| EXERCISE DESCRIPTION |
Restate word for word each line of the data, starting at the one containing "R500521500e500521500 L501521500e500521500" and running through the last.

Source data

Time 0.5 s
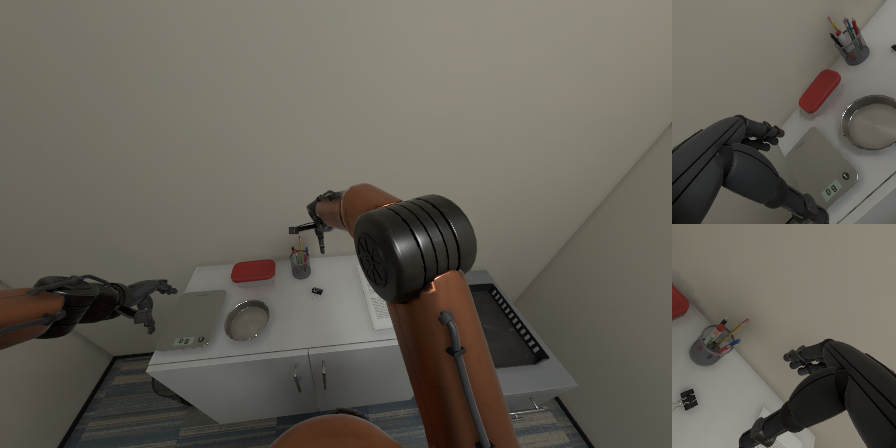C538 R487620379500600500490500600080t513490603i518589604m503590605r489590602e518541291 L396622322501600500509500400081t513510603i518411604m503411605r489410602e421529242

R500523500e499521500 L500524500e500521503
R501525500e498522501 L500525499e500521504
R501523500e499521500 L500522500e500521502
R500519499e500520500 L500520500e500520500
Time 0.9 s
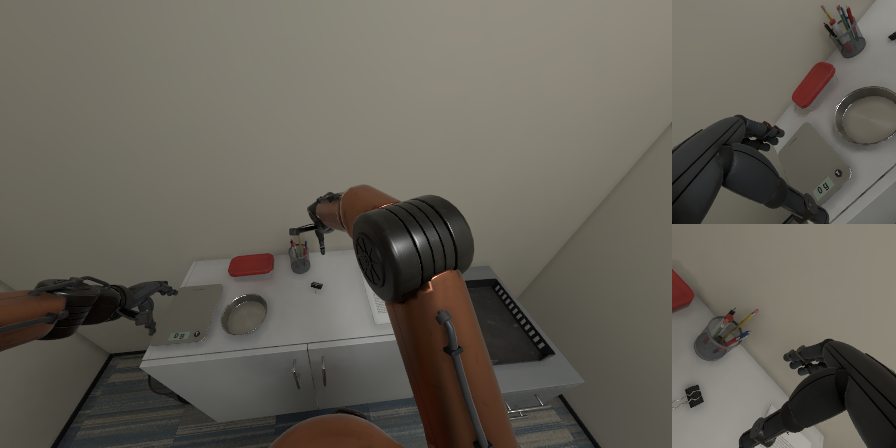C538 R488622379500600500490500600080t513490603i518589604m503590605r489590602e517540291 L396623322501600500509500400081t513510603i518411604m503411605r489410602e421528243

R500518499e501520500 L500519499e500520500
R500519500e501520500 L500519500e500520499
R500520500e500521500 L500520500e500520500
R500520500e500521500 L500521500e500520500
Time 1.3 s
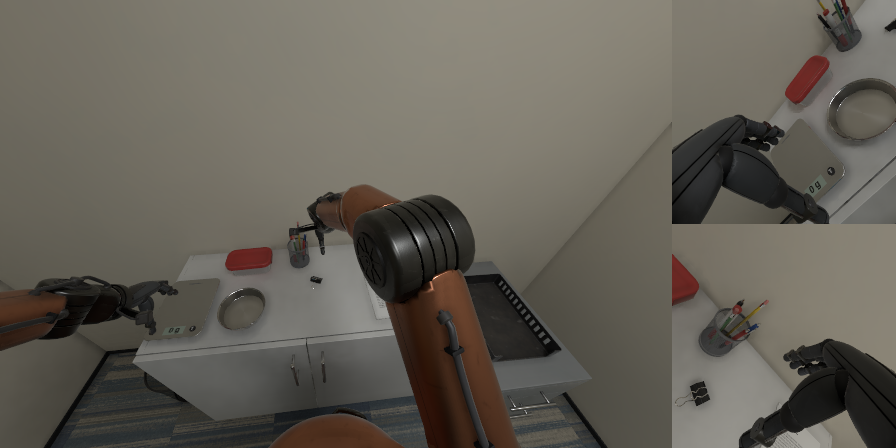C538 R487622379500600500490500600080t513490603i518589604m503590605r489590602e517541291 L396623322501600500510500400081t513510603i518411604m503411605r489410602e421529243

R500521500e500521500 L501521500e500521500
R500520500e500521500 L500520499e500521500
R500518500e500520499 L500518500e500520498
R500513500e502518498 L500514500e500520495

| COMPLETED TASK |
R500521500e500521500 L501521500e500521500
R500520500e500521500 L500520499e500521500
R500518500e500520499 L500518500e500520498
R500513500e502518498 L500514500e500520495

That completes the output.